Your first function has type
        Ord a => a -> a -> Bool
so your list of parameters must have type
        Ord a => [a]
and length 2.

Your second function -- and why do you have the excess parentheses?
they make it harder to read -- has type
        Ord a => a -> a -> a -> Bool
so your list of parameters must have type
        Ord a => [a]
and length 3.

but how can i call that expression?
[parameters] is my list of parameters for the lambda expression.
lambda_ex is my lambda expression

is there a function wich can do smth like that?

lambda _ex (unfold_parameters parameters)
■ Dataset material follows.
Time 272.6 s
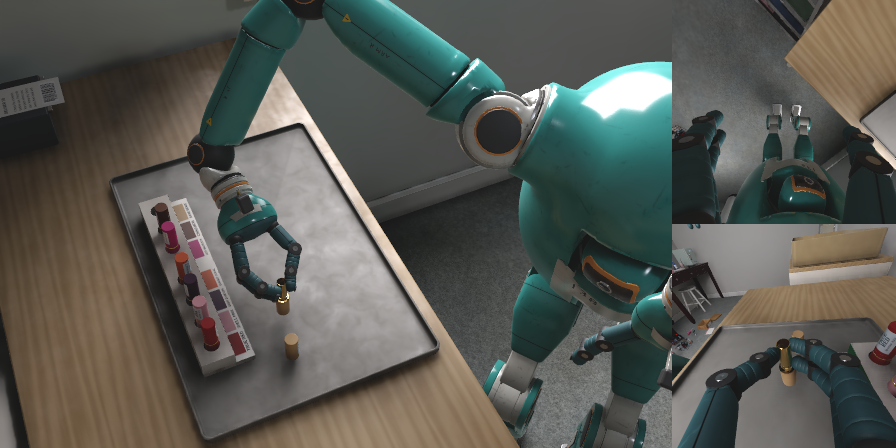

but in both cases lambda_ex wants a single Ord,
so unfold_parameters parameters would have to
return just that Ord.

You _could_ fake something up for this case using
type classes, but the big question is WHY do you
want to do this?  It makes sense for Lisp or Scheme,
but not very much sense for a typed language.

Why are you building a list [x,y] or [x,y,z]
rather than a function (\f -> f x y) or
(\f -> f x y z) so that you can do
parameters lambda_ex?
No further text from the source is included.